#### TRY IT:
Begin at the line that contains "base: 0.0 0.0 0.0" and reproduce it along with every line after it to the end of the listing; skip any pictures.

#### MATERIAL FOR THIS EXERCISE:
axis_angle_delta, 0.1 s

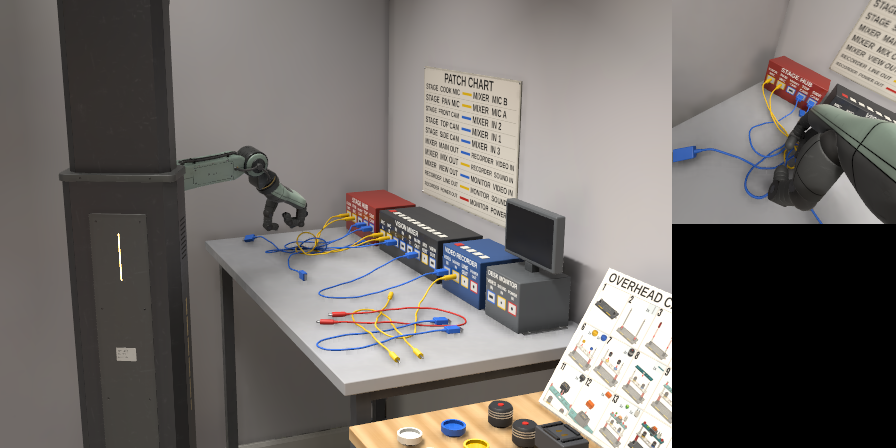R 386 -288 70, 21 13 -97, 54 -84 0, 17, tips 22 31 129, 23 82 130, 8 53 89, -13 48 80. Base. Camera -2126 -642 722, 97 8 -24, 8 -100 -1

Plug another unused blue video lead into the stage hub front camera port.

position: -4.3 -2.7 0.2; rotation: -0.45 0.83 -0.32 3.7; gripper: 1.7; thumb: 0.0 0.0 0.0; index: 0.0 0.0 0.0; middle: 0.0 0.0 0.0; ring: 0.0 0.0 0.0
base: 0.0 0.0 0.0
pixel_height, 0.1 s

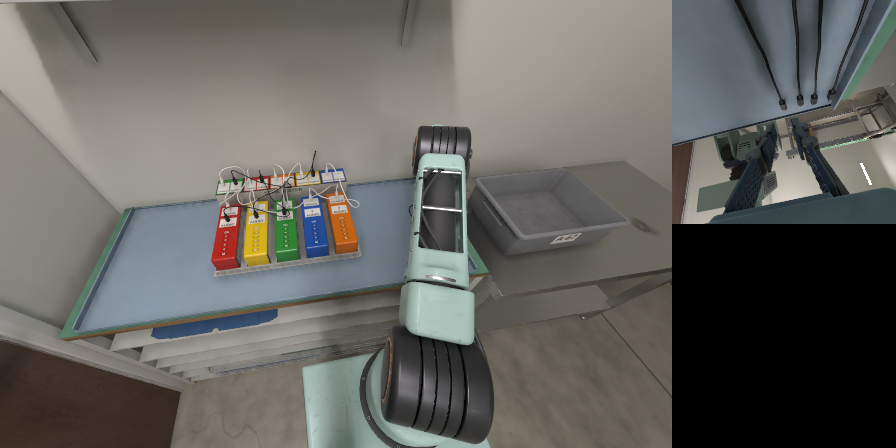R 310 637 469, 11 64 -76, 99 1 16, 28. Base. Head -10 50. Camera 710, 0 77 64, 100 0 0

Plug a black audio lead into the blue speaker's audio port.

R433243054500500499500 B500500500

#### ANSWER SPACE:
base: 0.0 0.0 0.0
pixel_height, 0.1 s

R 310 637 469, 11 64 -76, 99 1 16, 28. Base. Head -10 50. Camera 710, 0 77 64, 100 0 0

Plug a black audio lead into the blue speaker's audio port.

R433243054500500499500 B500500500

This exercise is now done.